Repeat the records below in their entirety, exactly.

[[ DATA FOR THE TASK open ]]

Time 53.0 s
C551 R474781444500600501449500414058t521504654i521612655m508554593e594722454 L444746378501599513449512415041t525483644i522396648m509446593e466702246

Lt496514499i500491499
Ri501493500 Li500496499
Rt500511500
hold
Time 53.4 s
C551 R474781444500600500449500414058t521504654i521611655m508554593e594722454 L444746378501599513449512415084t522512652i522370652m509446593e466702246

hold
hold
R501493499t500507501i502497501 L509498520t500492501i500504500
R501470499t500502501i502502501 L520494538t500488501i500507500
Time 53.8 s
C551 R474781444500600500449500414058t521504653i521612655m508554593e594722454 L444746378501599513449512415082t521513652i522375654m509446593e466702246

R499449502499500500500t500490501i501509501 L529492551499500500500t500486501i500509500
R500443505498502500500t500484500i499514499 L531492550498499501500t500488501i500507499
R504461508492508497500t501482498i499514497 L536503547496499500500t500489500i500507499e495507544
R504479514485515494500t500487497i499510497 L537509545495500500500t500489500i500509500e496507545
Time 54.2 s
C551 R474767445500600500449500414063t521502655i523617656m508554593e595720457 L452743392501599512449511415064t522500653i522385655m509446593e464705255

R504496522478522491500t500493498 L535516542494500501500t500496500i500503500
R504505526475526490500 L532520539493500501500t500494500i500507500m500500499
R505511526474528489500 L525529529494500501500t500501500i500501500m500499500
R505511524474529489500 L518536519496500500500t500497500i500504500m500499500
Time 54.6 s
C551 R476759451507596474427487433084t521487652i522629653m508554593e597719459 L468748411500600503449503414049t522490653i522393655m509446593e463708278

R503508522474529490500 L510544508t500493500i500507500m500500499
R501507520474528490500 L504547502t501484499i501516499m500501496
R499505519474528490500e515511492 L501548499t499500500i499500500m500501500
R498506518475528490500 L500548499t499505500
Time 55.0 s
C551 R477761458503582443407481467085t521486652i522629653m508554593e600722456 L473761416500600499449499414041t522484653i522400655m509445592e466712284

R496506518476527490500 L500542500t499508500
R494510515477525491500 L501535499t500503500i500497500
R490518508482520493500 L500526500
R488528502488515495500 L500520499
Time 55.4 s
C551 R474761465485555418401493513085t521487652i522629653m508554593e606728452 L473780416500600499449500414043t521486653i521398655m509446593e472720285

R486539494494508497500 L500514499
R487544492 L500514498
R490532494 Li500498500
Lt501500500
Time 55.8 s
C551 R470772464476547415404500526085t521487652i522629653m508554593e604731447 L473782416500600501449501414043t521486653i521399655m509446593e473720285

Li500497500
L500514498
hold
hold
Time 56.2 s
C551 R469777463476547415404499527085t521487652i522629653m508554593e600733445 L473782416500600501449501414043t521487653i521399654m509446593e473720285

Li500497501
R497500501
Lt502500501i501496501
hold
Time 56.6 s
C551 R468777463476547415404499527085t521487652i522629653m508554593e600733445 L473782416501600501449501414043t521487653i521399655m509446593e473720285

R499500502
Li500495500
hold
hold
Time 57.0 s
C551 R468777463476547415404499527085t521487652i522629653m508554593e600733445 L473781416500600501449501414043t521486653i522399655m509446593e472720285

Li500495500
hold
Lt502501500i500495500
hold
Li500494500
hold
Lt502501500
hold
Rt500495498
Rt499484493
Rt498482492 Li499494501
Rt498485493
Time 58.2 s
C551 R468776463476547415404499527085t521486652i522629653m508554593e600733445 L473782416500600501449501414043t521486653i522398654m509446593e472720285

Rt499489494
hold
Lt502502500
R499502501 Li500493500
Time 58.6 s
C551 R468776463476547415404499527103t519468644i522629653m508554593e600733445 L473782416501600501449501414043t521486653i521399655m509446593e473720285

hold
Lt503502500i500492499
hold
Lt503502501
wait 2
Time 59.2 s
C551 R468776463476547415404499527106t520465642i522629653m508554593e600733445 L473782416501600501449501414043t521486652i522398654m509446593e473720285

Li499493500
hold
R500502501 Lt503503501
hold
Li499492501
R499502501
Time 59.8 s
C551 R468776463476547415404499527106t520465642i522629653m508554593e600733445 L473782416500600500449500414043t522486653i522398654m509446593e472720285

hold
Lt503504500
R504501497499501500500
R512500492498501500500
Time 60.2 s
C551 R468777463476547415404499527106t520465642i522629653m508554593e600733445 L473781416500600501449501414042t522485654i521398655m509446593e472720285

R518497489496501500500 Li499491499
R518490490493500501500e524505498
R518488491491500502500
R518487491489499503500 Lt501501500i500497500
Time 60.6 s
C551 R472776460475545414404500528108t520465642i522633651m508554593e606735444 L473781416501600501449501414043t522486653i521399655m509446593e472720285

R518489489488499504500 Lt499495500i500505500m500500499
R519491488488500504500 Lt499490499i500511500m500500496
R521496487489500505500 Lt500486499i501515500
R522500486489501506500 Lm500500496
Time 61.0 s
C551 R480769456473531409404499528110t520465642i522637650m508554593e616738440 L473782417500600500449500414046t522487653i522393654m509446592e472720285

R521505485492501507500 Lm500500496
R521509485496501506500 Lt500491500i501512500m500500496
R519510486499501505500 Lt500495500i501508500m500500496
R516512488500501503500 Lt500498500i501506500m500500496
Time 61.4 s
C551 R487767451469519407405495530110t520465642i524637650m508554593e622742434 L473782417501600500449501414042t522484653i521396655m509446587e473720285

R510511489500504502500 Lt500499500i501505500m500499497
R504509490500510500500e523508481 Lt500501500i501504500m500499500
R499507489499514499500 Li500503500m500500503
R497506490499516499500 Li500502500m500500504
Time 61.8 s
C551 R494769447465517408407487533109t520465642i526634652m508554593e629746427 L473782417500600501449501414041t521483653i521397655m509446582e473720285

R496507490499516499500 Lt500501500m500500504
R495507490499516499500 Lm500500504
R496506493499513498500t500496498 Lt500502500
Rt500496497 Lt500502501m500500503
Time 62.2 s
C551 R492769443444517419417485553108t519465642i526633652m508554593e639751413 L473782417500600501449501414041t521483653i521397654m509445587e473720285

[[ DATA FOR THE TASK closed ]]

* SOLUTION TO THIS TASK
Time 53.0 s
C551 R474781444500600501449500414058t521504654i521612655m508554593e594722454 L444746378501599513449512415041t525483644i522396648m509446593e466702246

Lt496514499i500491499
Ri501493500 Li500496499
Rt500511500
hold
Time 53.4 s
C551 R474781444500600500449500414058t521504654i521611655m508554593e594722454 L444746378501599513449512415084t522512652i522370652m509446593e466702246

hold
hold
R501493499t500507501i502497501 L509498520t500492501i500504500
R501470499t500502501i502502501 L520494538t500488501i500507500
Time 53.8 s
C551 R474781444500600500449500414058t521504653i521612655m508554593e594722454 L444746378501599513449512415082t521513652i522375654m509446593e466702246

R499449502499500500500t500490501i501509501 L529492551499500500500t500486501i500509500
R500443505498502500500t500484500i499514499 L531492550498499501500t500488501i500507499
R504461508492508497500t501482498i499514497 L536503547496499500500t500489500i500507499e495507544
R504479514485515494500t500487497i499510497 L537509545495500500500t500489500i500509500e496507545
Time 54.2 s
C551 R474767445500600500449500414063t521502655i523617656m508554593e595720457 L452743392501599512449511415064t522500653i522385655m509446593e464705255

R504496522478522491500t500493498 L535516542494500501500t500496500i500503500
R504505526475526490500 L532520539493500501500t500494500i500507500m500500499
R505511526474528489500 L525529529494500501500t500501500i500501500m500499500
R505511524474529489500 L518536519496500500500t500497500i500504500m500499500
Time 54.6 s
C551 R476759451507596474427487433084t521487652i522629653m508554593e597719459 L468748411500600503449503414049t522490653i522393655m509446593e463708278

R503508522474529490500 L510544508t500493500i500507500m500500499
R501507520474528490500 L504547502t501484499i501516499m500501496
R499505519474528490500e515511492 L501548499t499500500i499500500m500501500
R498506518475528490500 L500548499t499505500
Time 55.0 s
C551 R477761458503582443407481467085t521486652i522629653m508554593e600722456 L473761416500600499449499414041t522484653i522400655m509445592e466712284

R496506518476527490500 L500542500t499508500
R494510515477525491500 L501535499t500503500i500497500
R490518508482520493500 L500526500
R488528502488515495500 L500520499
Time 55.4 s
C551 R474761465485555418401493513085t521487652i522629653m508554593e606728452 L473780416500600499449500414043t521486653i521398655m509446593e472720285

R486539494494508497500 L500514499
R487544492 L500514498
R490532494 Li500498500
Lt501500500
Time 55.8 s
C551 R470772464476547415404500526085t521487652i522629653m508554593e604731447 L473782416500600501449501414043t521486653i521399655m509446593e473720285

Li500497500
L500514498
hold
hold
Time 56.2 s
C551 R469777463476547415404499527085t521487652i522629653m508554593e600733445 L473782416500600501449501414043t521487653i521399654m509446593e473720285

Li500497501
R497500501
Lt502500501i501496501
hold
Time 56.6 s
C551 R468777463476547415404499527085t521487652i522629653m508554593e600733445 L473782416501600501449501414043t521487653i521399655m509446593e473720285

R499500502
Li500495500
hold
hold
Time 57.0 s
C551 R468777463476547415404499527085t521487652i522629653m508554593e600733445 L473781416500600501449501414043t521486653i522399655m509446593e472720285

Li500495500
hold
Lt502501500i500495500
hold
Li500494500
hold
Lt502501500
hold
Rt500495498
Rt499484493
Rt498482492 Li499494501
Rt498485493
Time 58.2 s
C551 R468776463476547415404499527085t521486652i522629653m508554593e600733445 L473782416500600501449501414043t521486653i522398654m509446593e472720285

Rt499489494
hold
Lt502502500
R499502501 Li500493500
Time 58.6 s
C551 R468776463476547415404499527103t519468644i522629653m508554593e600733445 L473782416501600501449501414043t521486653i521399655m509446593e473720285

hold
Lt503502500i500492499
hold
Lt503502501
wait 2
Time 59.2 s
C551 R468776463476547415404499527106t520465642i522629653m508554593e600733445 L473782416501600501449501414043t521486652i522398654m509446593e473720285

Li499493500
hold
R500502501 Lt503503501
hold
Li499492501
R499502501
Time 59.8 s
C551 R468776463476547415404499527106t520465642i522629653m508554593e600733445 L473782416500600500449500414043t522486653i522398654m509446593e472720285

hold
Lt503504500
R504501497499501500500
R512500492498501500500
Time 60.2 s
C551 R468777463476547415404499527106t520465642i522629653m508554593e600733445 L473781416500600501449501414042t522485654i521398655m509446593e472720285

R518497489496501500500 Li499491499
R518490490493500501500e524505498
R518488491491500502500
R518487491489499503500 Lt501501500i500497500
Time 60.6 s
C551 R472776460475545414404500528108t520465642i522633651m508554593e606735444 L473781416501600501449501414043t522486653i521399655m509446593e472720285

R518489489488499504500 Lt499495500i500505500m500500499
R519491488488500504500 Lt499490499i500511500m500500496
R521496487489500505500 Lt500486499i501515500
R522500486489501506500 Lm500500496
Time 61.0 s
C551 R480769456473531409404499528110t520465642i522637650m508554593e616738440 L473782417500600500449500414046t522487653i522393654m509446592e472720285

R521505485492501507500 Lm500500496
R521509485496501506500 Lt500491500i501512500m500500496
R519510486499501505500 Lt500495500i501508500m500500496
R516512488500501503500 Lt500498500i501506500m500500496
Time 61.4 s
C551 R487767451469519407405495530110t520465642i524637650m508554593e622742434 L473782417501600500449501414042t522484653i521396655m509446587e473720285

R510511489500504502500 Lt500499500i501505500m500499497
R504509490500510500500e523508481 Lt500501500i501504500m500499500
R499507489499514499500 Li500503500m500500503
R497506490499516499500 Li500502500m500500504
Time 61.8 s
C551 R494769447465517408407487533109t520465642i526634652m508554593e629746427 L473782417500600501449501414041t521483653i521397655m509446582e473720285

R496507490499516499500 Lt500501500m500500504
R495507490499516499500 Lm500500504
R496506493499513498500t500496498 Lt500502500
Rt500496497 Lt500502501m500500503
Time 62.2 s
C551 R492769443444517419417485553108t519465642i526633652m508554593e639751413 L473782417500600501449501414041t521483653i521397654m509445587e473720285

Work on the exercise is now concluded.